The LLM provider rejects this because tool_result messages don't match any pending tool_use IDs.

Event flow during transfer_task (before fix)

handleTaskTransfer() {
    evts <- AgentSwitching(true)

    for event := range r.RunStream(ctx, subSession) {   // LocalRuntime.RunStream
        evts <- event                                    // forwarded to parent's channel
    }
    // These sub-agent events hit PersistentRuntime.handleEvent with sess = parent:
    //   AgentChoiceEvent    → persistStreamingContent(parent.ID) ← BUG
    //   MessageAddedEvent   → addMessage(subSession.ID)          ← correct ID but streaming
    //                                                               message already written
    //                                                               to parent

    evts <- SubSessionCompleted(parent.ID, subSession)
    evts <- AgentSwitching(false)
}

Fix

Track sub-session depth in streamingState using AgentSwitchingEvent as a boundary signal. When subSessionDepth > 0, skip persistence for AgentChoiceEvent, AgentChoiceReasoningEvent, and MessageAddedEvent. Sub-session data is still correctly persisted via SubSessionCompletedEvent / AddSubSession.

Event flow (after fix)

Event                          depth   Action
─────────────────────────────  ─────   ──────────────────────────
AgentSwitching(true)           0 → 1
AgentChoiceEvent(worker)       1       SKIP (sub-agent streaming)
MessageAddedEvent(worker)      1       SKIP (sub-agent message)
SubSessionCompletedEvent       1       PERSIST (always, this is the parent's record)
AgentSwitching(false)          1 → 0
MessageAddedEvent(root/tool)   0       PERSIST (tool result for transfer_task)

Design notes

  • Uses a depth counter (not a boolean) to correctly handle nested transfers (sub-agent delegating to its own sub-agent).
  • SubSessionCompletedEvent, TokenUsageEvent, and SessionTitleEvent are intentionally not guarded by depth — they are parent-level events that should always be persisted.
  • AgentSwitchingEvent is only emitted by handleTaskTransfer, not by handleHandoff, so there is no interference with the handoff flow.

Test

TestPersistentRuntime_SubAgentMessagesNotPersistedToParent sets up a full PersistentRuntime with an in-memory store, a root agent that calls transfer_task to a worker, and verifies:

  1. No worker messages in the parent session
  2. The sub-session reference is persisted
  3. The root's assistant message (with the tool call) and tool result are both present

Fixes #1738

@aheritier aheritier force-pushed the fix/1738-subsession-streaming-persistence branch from 5e6096a to d3bb65e Compare February 15, 2026 16:32
@aheritier aheritier marked this pull request as ready for review February 15, 2026 16:45
@aheritier aheritier requested a review from a team as a code owner February 15, 2026 16:45
Copilot AI review requested due to automatic review settings February 15, 2026 16:45
@aheritier aheritier force-pushed the fix/1738-subsession-streaming-persistence branch from d3bb65e to fdd2935 Compare February 15, 2026 16:47
Copy link

Copilot AI left a comment

Choose a reason for hiding this comment

The reason will be displayed to describe this comment to others.

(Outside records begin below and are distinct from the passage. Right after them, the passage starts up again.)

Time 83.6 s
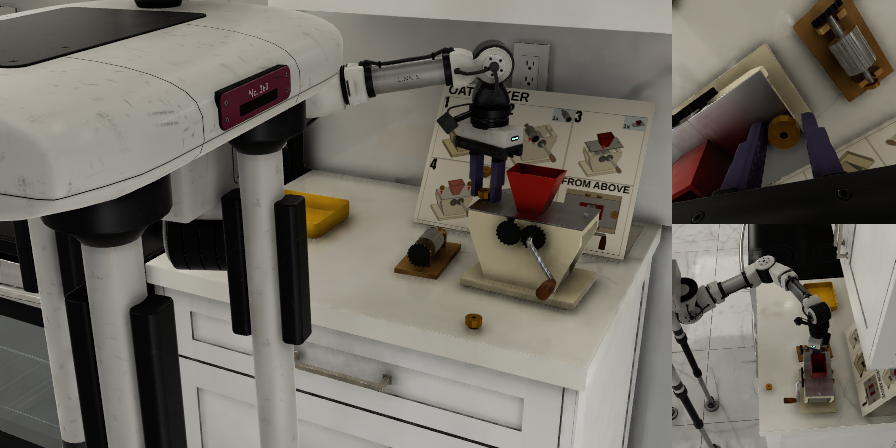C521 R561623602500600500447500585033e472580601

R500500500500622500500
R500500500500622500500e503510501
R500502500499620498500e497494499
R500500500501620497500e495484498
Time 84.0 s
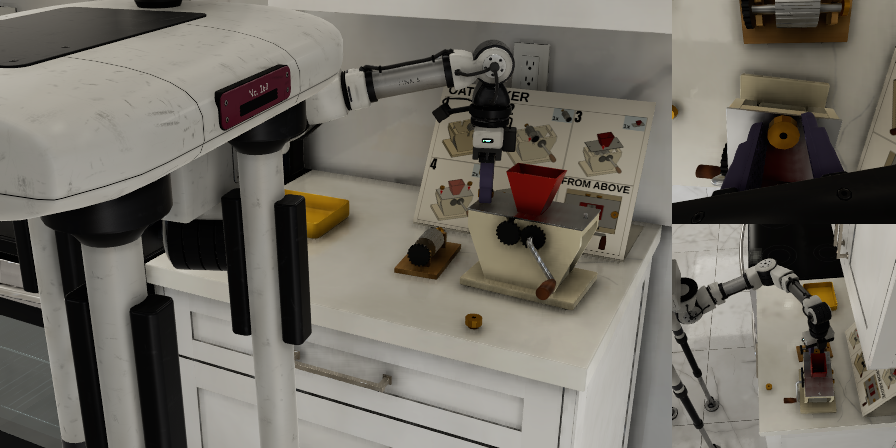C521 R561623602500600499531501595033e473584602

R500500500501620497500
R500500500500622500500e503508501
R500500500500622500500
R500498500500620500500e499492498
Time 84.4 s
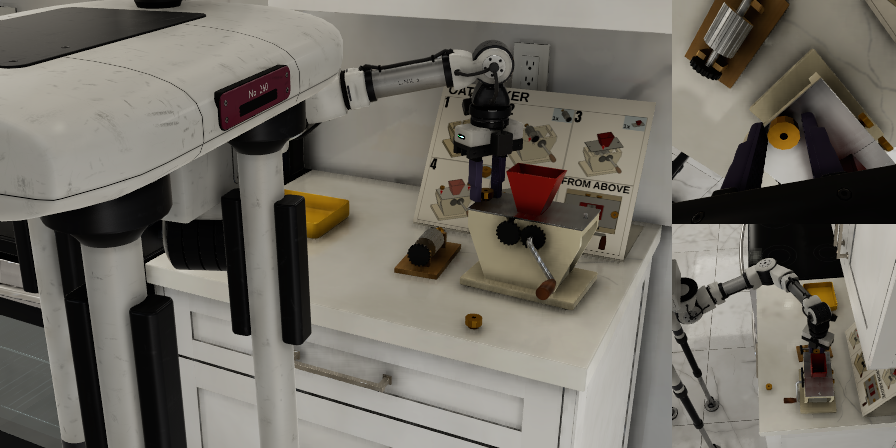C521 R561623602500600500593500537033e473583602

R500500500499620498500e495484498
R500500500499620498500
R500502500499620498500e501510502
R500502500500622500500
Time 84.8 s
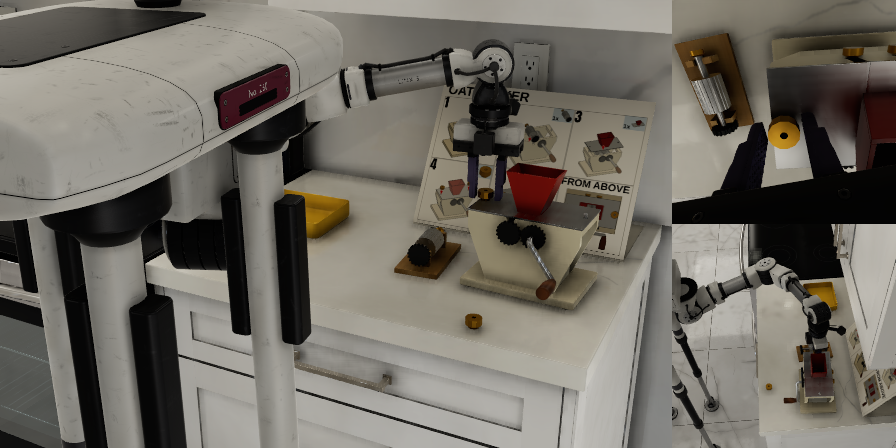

Learn more.

Pull request overview

This pull request fixes a critical bug (#1738) where sub-agent streaming messages were incorrectly persisted to the parent session during multi-agent task transfers, corrupting conversation history and causing session resume failures.

Changes:

  • Added sub-session depth tracking to prevent incorrect persistence of sub-agent streaming events
  • Implemented depth counter using AgentSwitchingEvent as boundary markers
  • Added comprehensive test coverage for the multi-agent persistence scenario

Reviewed changes

Copilot reviewed 2 out of 2 changed files in this pull request and generated 2 comments.

File Description
pkg/runtime/persistent_runtime.go Added subSessionDepth field to streamingState and depth-based guards for AgentChoiceEvent, AgentChoiceReasoningEvent, and MessageAddedEvent to prevent sub-agent streaming content from being persisted to parent session
pkg/runtime/persistent_runtime_test.go Added multiStreamProvider mock and TestPersistentRuntime_SubAgentMessagesNotPersistedToParent test to verify sub-agent messages are not leaked to parent session

💡 Add Copilot custom instructions for smarter, more guided reviews. Learn how to get started.

if e.Switching {
streaming.subSessionDepth++
} else {
streaming.subSessionDepth--
Copy link

Copilot AI Feb 15, 2026

Choose a reason for hiding this comment

The reason will be displayed to describe this comment to others. Learn more.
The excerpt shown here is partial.